Nel riuscire a dare una risposta e una motivazione al comportamento dell’altro,  che ai nostri occhi potrebbe risultare inusuale e strano, allora si starebbe facendo un passo in avanti verso l’altra persona e la sua cultura; si assumerebbe una posizione di interesse verso l’altro, riconoscibile anche da un osservatore esterno. Questo tipo di approccio alla comunicazione favorisce e implementa la disponibilità dell’interlocutore a mantenere alta l’attenzione su di noi. Lo sviluppo di una tale competenza si rivela necessario nelle persone che decidono di espatriare inserendosi in un nuovo contesto linguistico e culturale.

Non si dovrebbe tuttavia parlare di un insegnamento della competenza comunicativa; la competenza non si può insegnare. La questione riguarderebbe piuttosto l’apprendimento di specifiche abilità che attribuiscano la giusta attenzione agli aspetti non verbali in contesti interculturali; strumenti che permettano di poter osservare, comprendere e infine sistematizzare i fenomeni che uno “straniero” potrà incontrare man mano che si inoltrerà nella scoperta della lingua e della cultura. Starà poi ad esso creare le mappe comunicative più adeguate per ogni relazione attraversata e vissuta.

Alcune semplici strategie per migliorare l’efficacia comunicativa in ambienti estranei alla propria cultura comprendono l’esibizione esplicita della volontà all’incontro: mostrare curiosità verso la nuova cultura e volontà di apprendere il nuovo linguaggio.

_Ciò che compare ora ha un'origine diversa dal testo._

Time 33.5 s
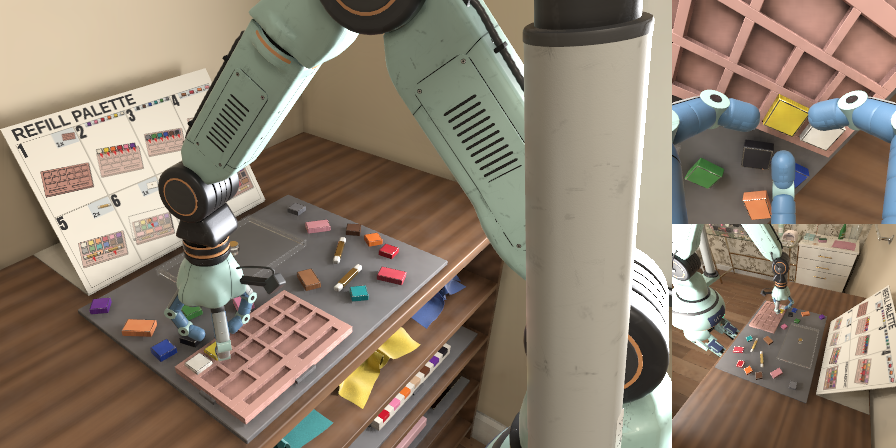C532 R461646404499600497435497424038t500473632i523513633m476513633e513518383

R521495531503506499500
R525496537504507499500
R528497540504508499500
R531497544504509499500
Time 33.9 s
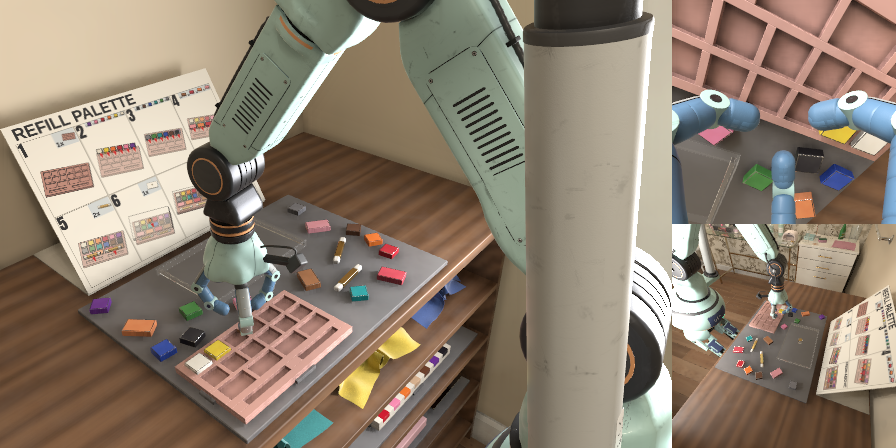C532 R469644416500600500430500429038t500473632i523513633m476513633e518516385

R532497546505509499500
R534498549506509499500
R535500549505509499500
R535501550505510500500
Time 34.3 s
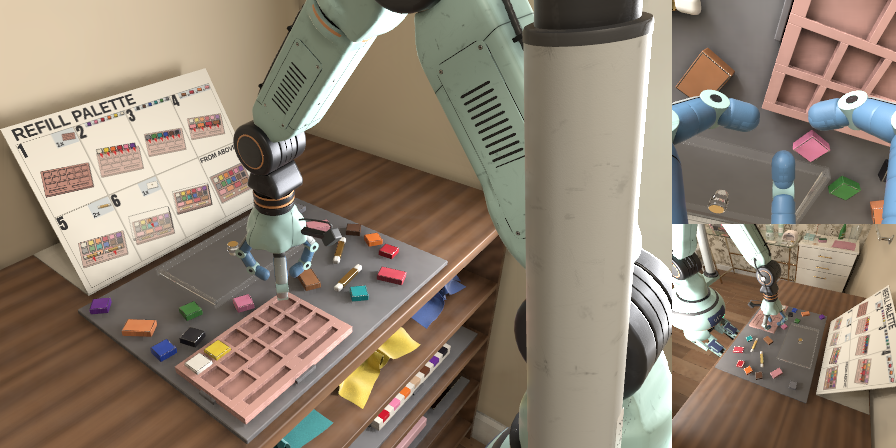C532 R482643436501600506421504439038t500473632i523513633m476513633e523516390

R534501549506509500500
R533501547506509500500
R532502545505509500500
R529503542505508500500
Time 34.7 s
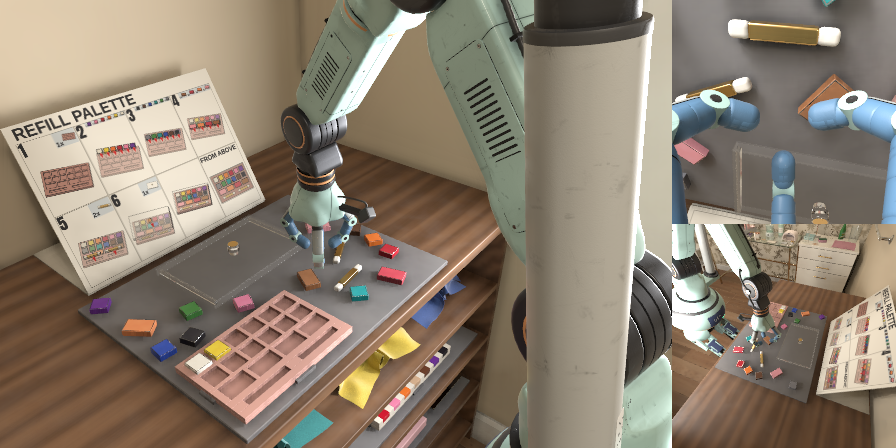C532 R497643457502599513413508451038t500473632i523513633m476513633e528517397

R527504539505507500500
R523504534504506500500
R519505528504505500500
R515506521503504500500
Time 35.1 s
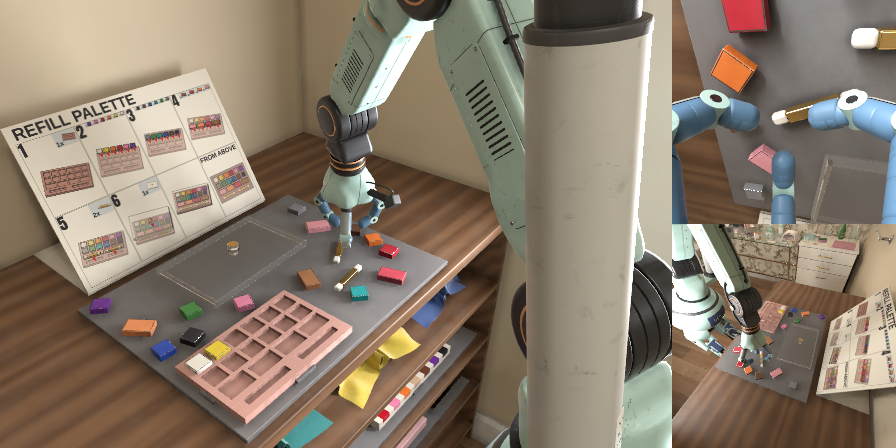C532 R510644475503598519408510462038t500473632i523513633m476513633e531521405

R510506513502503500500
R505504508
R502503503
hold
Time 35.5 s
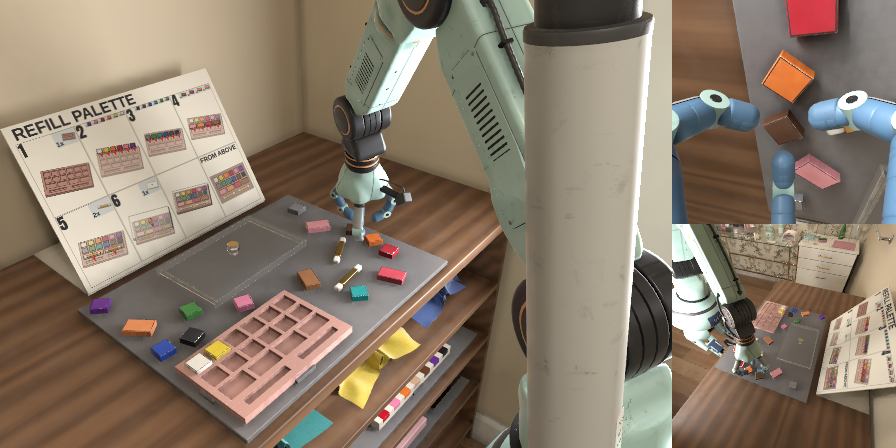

Allo stesso modo la capacità di esprimere il piacere dell’incontro attraverso il proprio corpo, evitando posture di chiusura come ad esempio ascoltare con le braccia conserte, può risultare un efficace mezzo espressivo non verbale.

Altrettanto importante sarà poi la capacità di coltivare il proprio spirito d’osservazione al fine di individuare “gli invarianti” del comportamento comunicativo di quella cultura e riconoscere quali sono invece gli aspetti che caratterizzano lo stile comunicativo dell’interlocutore da un punto di vista più individuale che culturale.

Nell’esperienza quotidiana di vita da expat è quindi importante allenare la vista e non solo l’udito della nuova lingua. Il nostro corpo ci parla, così come quello del nostro interlocutore: più diventiamo conoscitori di questo linguaggio, più benefici avremo nel contesto interculturale.

NOTE

  1. Darwin, C., & Prodger, P. (1998). The expression of the emotions in man and animals. Oxford University Press, USA.
  2. Ekman, P. (1973). Cross-cultural studies of facial expression. Darwin and facial expression: A century of research in review169222(1).